Methoden zur Analyse des Bruchverhaltens hochfester Stahlfaserbetone

Methods for analyzing the fracture behavior of high‐strength steel fiber‐reinforced concretes High‐strength and ultra‐high strength fiber‐reinforced concretes are most suitable for applications with extreme mechanical loads. These extreme conditions require a ductile behavior under tensile loading, which is obtained solely by the addition of steel fibers and their working mechanism. Profound know ledge on the working mechanism of the steel fibers is necessary for optimizing this material. Usually, this knowledge is obtained by means of classical measuring techniques of destructive tests.
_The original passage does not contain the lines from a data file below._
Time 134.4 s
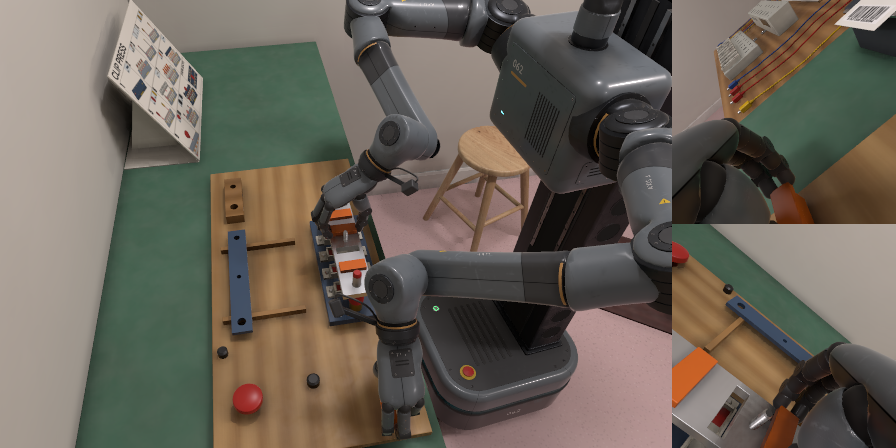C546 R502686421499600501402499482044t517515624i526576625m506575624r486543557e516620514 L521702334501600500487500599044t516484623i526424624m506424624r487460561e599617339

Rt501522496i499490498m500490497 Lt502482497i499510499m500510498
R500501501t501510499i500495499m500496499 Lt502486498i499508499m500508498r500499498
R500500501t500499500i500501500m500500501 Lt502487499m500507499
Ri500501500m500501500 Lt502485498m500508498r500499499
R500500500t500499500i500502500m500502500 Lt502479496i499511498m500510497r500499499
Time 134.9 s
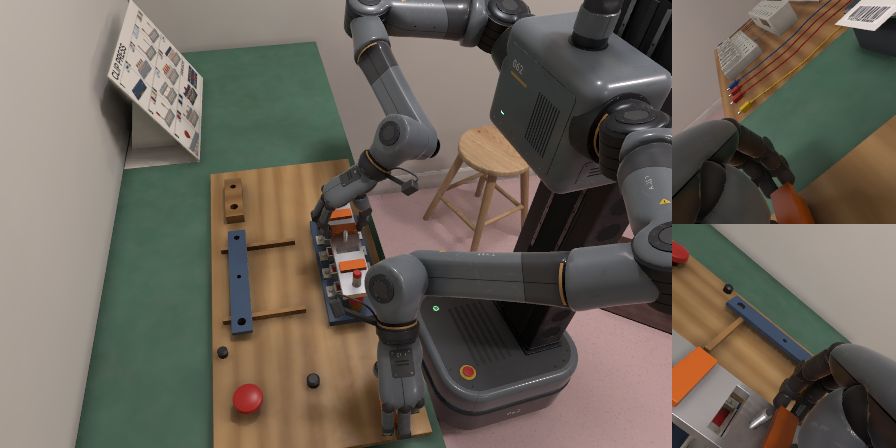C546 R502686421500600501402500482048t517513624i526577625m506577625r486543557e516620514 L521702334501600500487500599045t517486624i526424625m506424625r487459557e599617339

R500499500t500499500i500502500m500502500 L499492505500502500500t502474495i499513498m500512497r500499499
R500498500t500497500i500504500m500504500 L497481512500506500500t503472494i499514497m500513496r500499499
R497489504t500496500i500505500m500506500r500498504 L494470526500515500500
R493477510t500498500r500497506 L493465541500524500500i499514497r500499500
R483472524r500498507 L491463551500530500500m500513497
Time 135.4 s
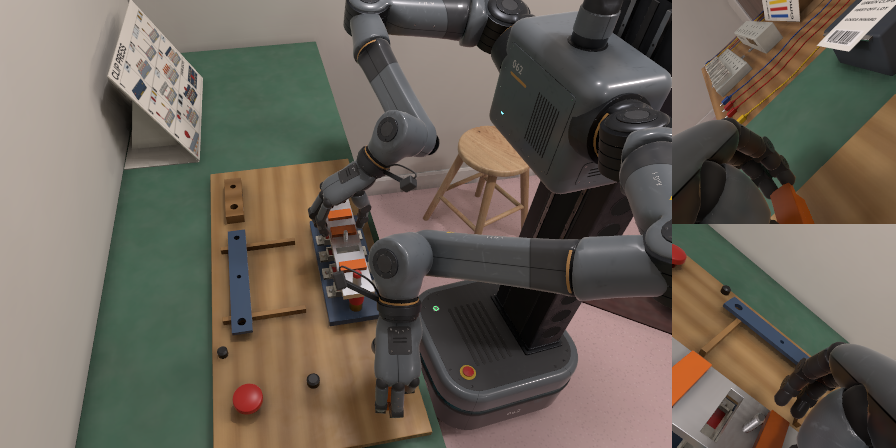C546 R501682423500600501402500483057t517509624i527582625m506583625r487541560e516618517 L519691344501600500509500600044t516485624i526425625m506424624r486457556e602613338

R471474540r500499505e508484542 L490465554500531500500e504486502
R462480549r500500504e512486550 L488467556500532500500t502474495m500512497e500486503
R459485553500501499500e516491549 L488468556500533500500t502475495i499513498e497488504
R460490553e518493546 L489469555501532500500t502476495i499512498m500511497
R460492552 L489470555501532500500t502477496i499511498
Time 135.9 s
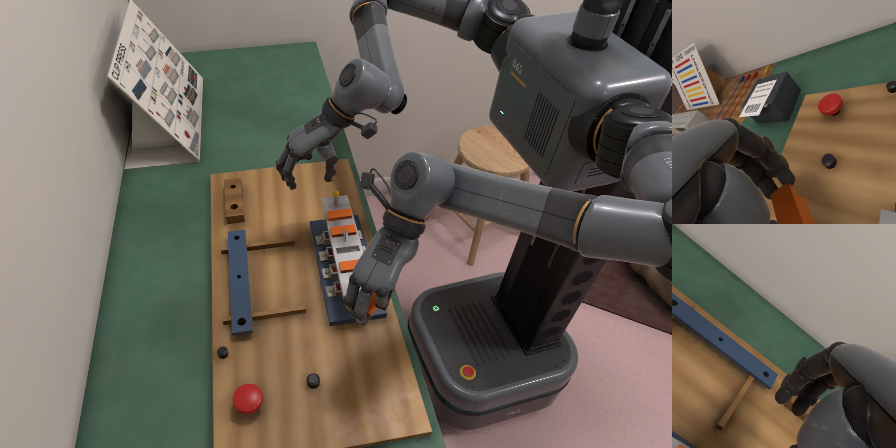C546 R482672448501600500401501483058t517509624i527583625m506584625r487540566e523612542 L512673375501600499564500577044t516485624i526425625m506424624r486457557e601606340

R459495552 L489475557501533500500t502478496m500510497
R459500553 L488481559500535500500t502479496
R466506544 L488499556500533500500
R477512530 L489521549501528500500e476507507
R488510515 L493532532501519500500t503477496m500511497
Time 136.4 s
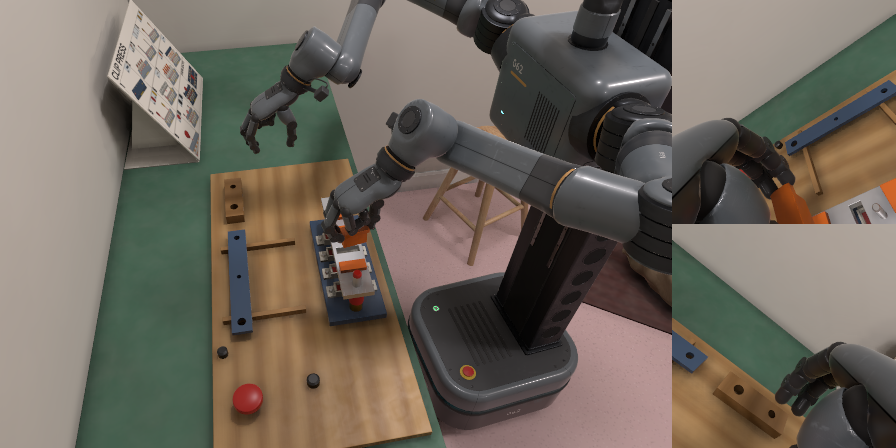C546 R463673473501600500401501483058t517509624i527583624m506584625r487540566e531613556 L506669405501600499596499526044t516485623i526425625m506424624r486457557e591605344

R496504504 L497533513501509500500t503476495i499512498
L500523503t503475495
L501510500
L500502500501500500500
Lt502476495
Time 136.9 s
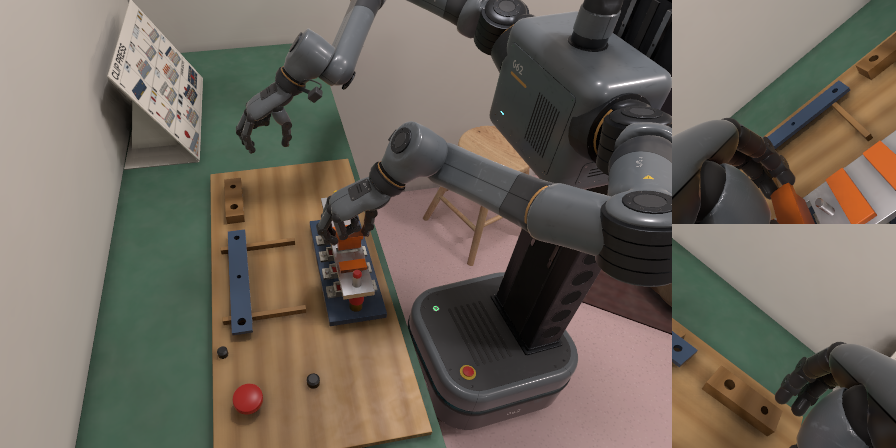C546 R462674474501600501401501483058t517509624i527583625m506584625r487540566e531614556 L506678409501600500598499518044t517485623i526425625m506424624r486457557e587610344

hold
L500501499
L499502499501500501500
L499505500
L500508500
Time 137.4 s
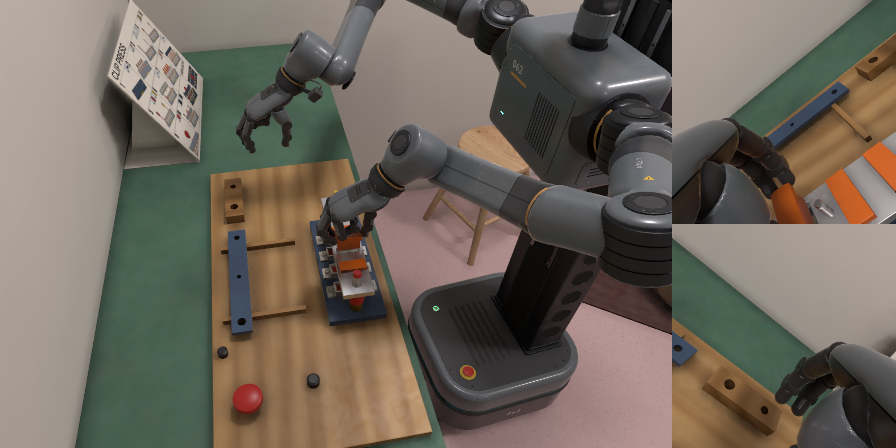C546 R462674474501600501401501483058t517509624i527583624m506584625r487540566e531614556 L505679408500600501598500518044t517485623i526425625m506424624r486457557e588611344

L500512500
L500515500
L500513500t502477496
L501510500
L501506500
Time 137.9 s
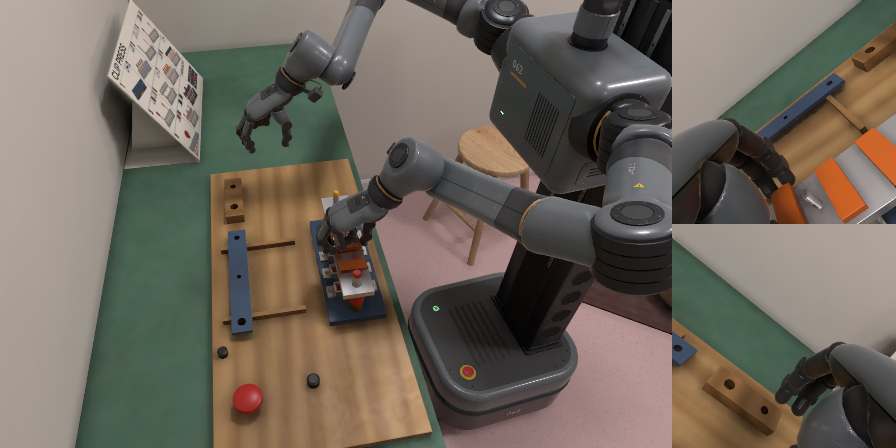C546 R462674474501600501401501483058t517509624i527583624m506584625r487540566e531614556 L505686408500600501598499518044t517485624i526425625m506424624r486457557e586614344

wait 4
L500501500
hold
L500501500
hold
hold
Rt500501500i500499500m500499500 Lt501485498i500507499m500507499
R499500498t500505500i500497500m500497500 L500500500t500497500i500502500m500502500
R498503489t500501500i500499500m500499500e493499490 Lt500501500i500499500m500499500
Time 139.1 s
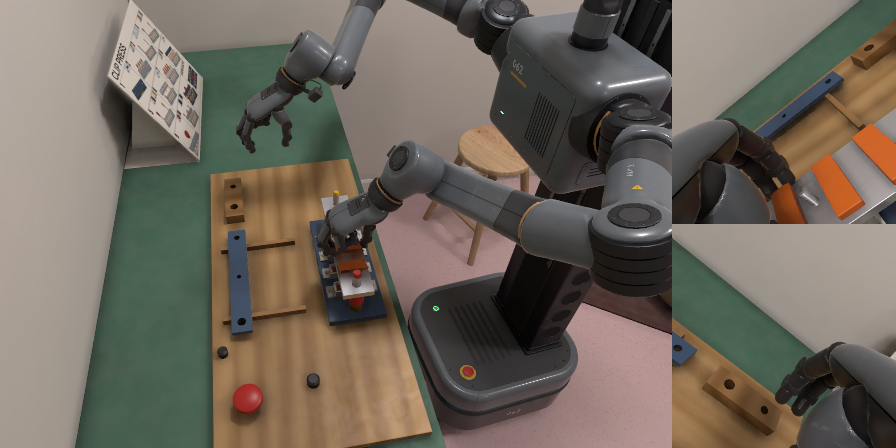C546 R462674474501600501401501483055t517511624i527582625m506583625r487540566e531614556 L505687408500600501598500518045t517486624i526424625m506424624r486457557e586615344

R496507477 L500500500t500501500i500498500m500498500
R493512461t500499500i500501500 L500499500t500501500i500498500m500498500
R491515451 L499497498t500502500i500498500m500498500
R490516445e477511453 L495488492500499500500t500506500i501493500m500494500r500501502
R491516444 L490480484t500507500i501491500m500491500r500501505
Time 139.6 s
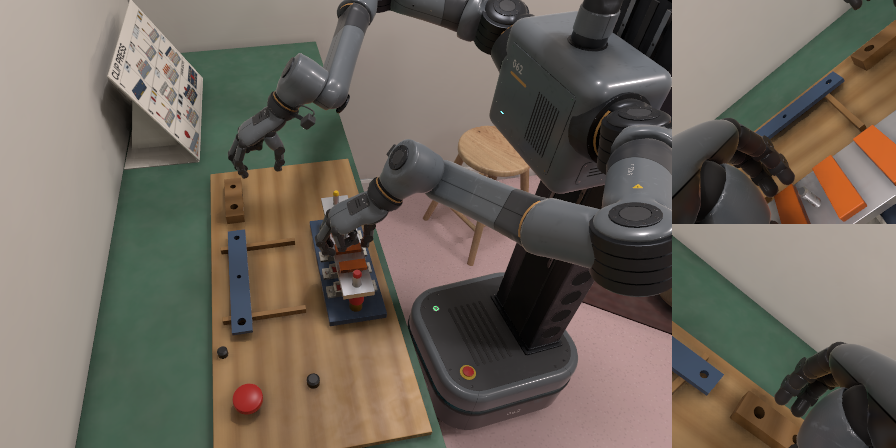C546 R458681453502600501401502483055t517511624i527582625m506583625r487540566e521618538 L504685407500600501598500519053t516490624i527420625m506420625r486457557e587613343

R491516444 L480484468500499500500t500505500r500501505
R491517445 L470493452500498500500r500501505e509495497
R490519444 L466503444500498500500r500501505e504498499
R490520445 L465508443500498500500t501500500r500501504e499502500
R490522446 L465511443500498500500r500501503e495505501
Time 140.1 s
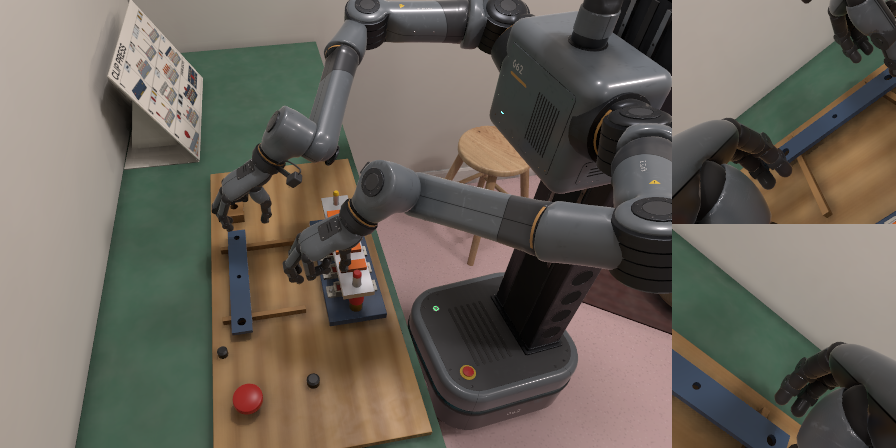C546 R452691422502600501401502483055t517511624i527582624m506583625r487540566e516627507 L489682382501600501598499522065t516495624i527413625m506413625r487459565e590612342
Adopting measuring techniques from non‐destructive material testing helps to analyze and to identify the different stages of the fracture mechanism of high‐strength and ultra‐high strength fiber‐reinforced concretes in detail. The application of different non‐destructive measuring techniques is shown exemplary on tensile tests conducted on an ultra‐high strength fiber‐reinforced concrete and its applicability for analyzing the fracture behavior is discussed. The main focus is on the characterization of the relevant failure modes under tensile loading by the different measuring techniques and the comparison with classical measuring techniques (e. g. extensometer). The tensile tests have been analyzed by optical deformation measurements using digital image correlation (DIC), acoustic emission analysis (AE), and 3D computed tomography (CT).